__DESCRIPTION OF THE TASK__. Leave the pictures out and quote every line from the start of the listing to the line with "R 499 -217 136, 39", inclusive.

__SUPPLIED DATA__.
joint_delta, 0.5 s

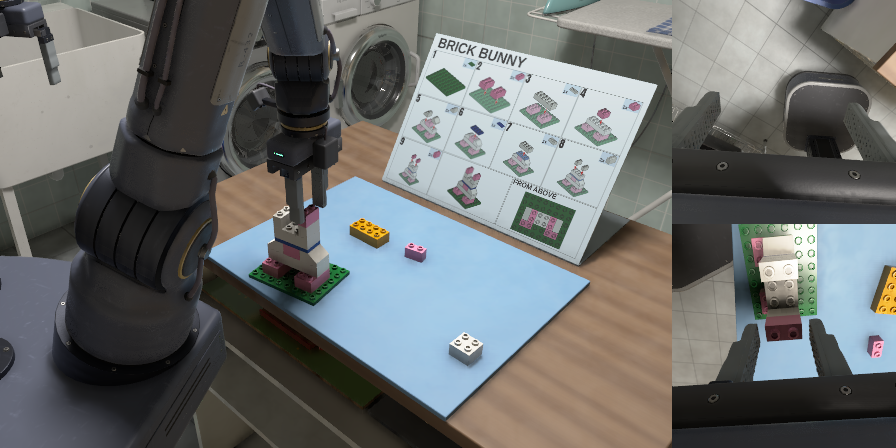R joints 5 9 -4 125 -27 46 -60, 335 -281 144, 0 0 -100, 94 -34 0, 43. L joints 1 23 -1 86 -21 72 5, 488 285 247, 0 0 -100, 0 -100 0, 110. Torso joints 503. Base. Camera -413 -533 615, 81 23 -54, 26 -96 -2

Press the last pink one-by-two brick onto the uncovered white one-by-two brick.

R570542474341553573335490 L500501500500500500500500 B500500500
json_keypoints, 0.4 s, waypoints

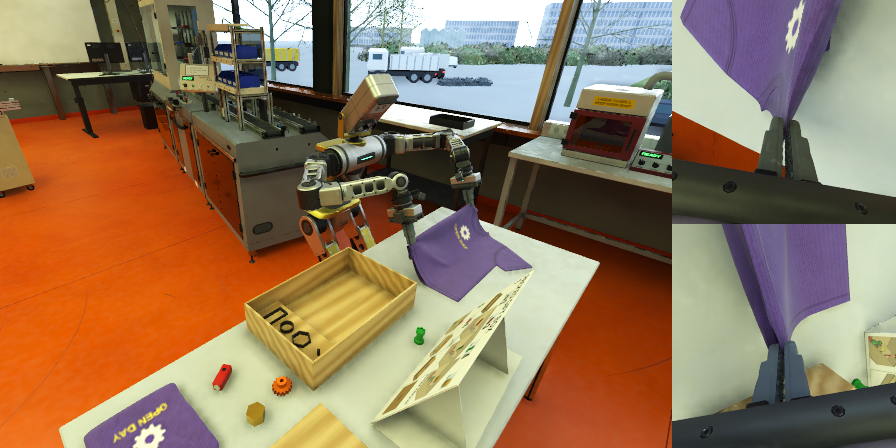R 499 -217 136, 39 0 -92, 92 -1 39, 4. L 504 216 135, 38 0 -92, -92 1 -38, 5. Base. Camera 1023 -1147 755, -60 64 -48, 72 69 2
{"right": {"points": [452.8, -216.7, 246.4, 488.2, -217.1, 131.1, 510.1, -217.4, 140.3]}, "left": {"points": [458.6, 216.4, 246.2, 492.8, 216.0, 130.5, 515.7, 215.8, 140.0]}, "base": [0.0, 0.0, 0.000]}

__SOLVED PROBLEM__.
joint_delta, 0.5 s

R joints 5 9 -4 125 -27 46 -60, 335 -281 144, 0 0 -100, 94 -34 0, 43. L joints 1 23 -1 86 -21 72 5, 488 285 247, 0 0 -100, 0 -100 0, 110. Torso joints 503. Base. Camera -413 -533 615, 81 23 -54, 26 -96 -2

Press the last pink one-by-two brick onto the uncovered white one-by-two brick.

R570542474341553573335490 L500501500500500500500500 B500500500
json_keypoints, 0.4 s, waypoints

R 499 -217 136, 39 0 -92, 92 -1 39, 4. L 504 216 135, 38 0 -92, -92 1 -38, 5. Base. Camera 1023 -1147 755, -60 64 -48, 72 69 2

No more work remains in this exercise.